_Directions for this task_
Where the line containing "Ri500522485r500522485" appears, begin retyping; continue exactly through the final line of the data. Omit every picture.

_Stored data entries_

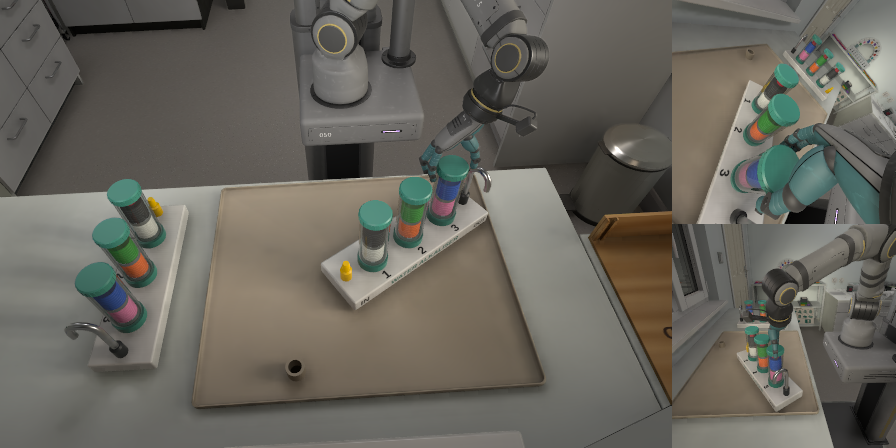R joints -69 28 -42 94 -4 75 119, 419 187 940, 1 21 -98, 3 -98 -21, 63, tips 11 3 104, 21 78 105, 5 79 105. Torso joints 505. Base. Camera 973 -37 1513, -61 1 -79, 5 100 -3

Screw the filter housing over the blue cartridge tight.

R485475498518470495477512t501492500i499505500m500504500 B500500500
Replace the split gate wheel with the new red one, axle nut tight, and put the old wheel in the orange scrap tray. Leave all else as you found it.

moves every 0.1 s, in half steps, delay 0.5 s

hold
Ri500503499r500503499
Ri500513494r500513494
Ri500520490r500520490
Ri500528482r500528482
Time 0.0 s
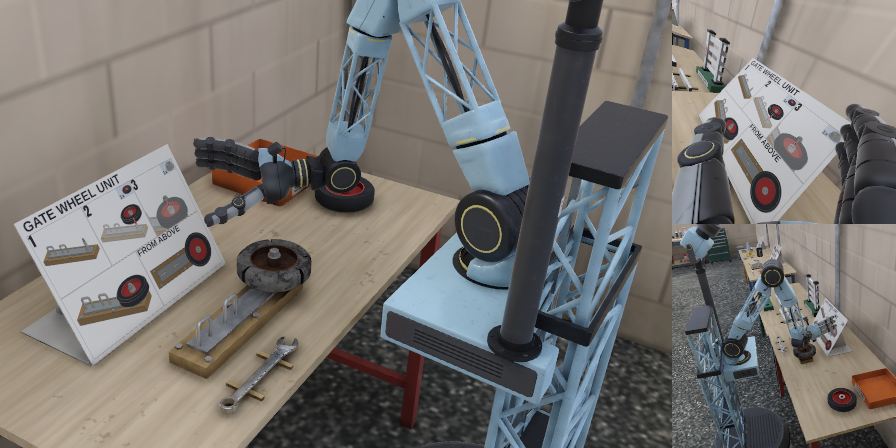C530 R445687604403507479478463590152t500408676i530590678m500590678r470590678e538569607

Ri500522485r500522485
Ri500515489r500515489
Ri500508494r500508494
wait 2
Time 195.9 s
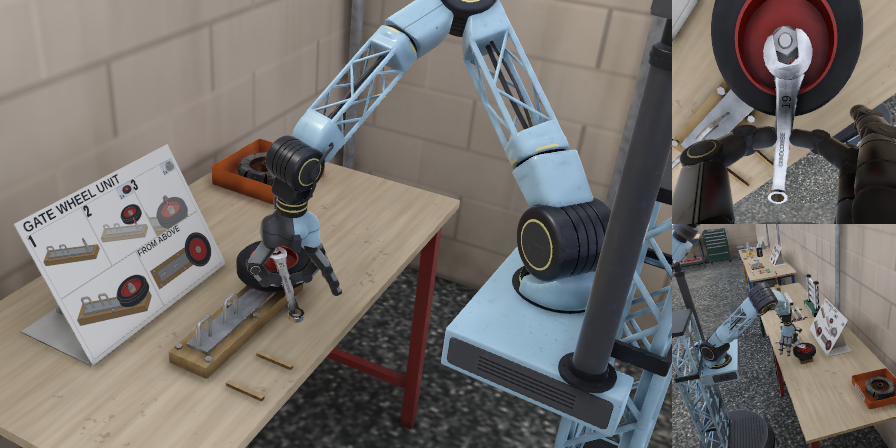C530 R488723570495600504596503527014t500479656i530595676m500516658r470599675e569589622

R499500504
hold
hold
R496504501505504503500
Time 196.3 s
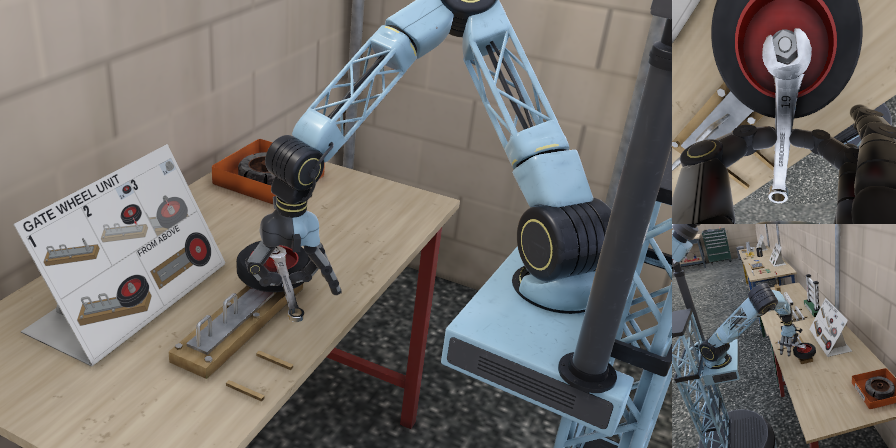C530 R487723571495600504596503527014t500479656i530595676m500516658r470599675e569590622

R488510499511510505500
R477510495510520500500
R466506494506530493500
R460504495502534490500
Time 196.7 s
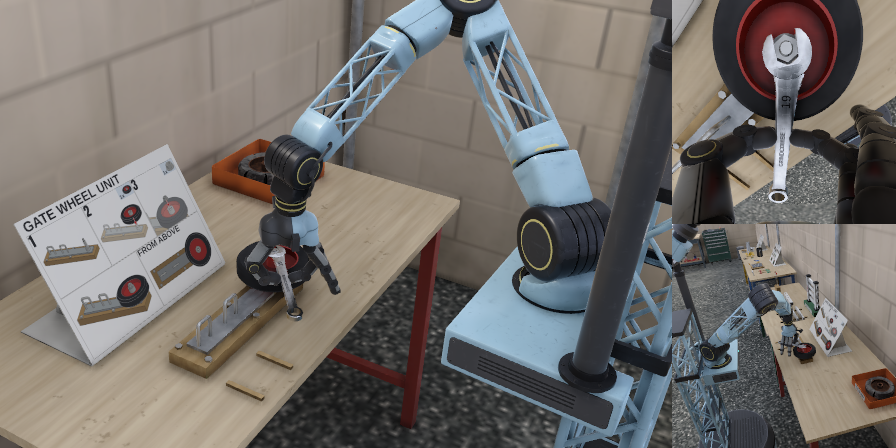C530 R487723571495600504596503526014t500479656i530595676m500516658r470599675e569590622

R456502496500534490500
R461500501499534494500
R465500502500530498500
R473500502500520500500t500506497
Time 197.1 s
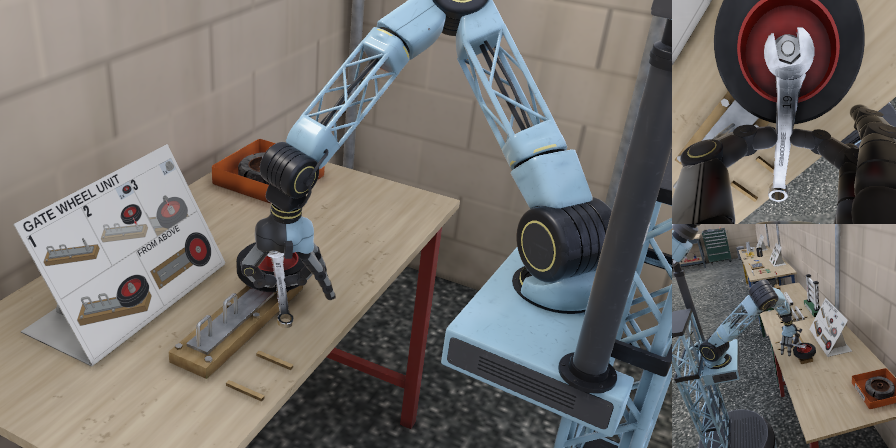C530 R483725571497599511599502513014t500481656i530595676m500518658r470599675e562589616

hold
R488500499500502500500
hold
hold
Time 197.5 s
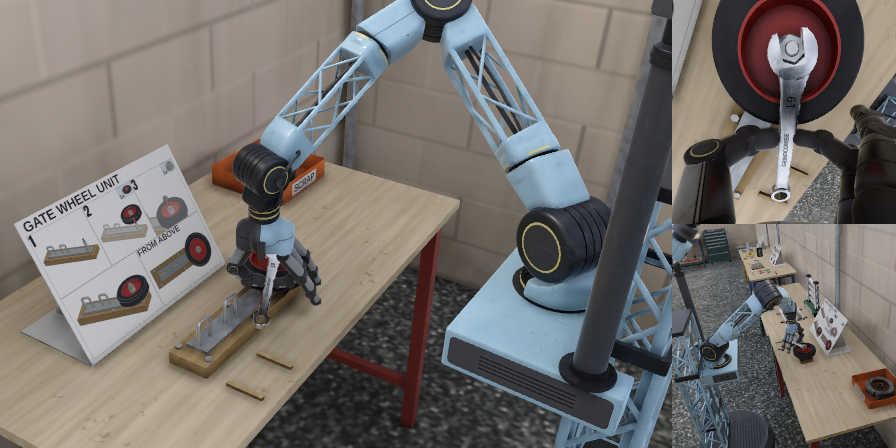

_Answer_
Ri500522485r500522485
Ri500515489r500515489
Ri500508494r500508494
wait 2
Time 195.9 s
C530 R488723570495600504596503527014t500479656i530595676m500516658r470599675e569589622

R499500504
hold
hold
R496504501505504503500
Time 196.3 s
C530 R487723571495600504596503527014t500479656i530595676m500516658r470599675e569590622

R488510499511510505500
R477510495510520500500
R466506494506530493500
R460504495502534490500
Time 196.7 s
C530 R487723571495600504596503526014t500479656i530595676m500516658r470599675e569590622

R456502496500534490500
R461500501499534494500
R465500502500530498500
R473500502500520500500t500506497
Time 197.1 s
C530 R483725571497599511599502513014t500481656i530595676m500518658r470599675e562589616

hold
R488500499500502500500
hold
hold
Time 197.5 s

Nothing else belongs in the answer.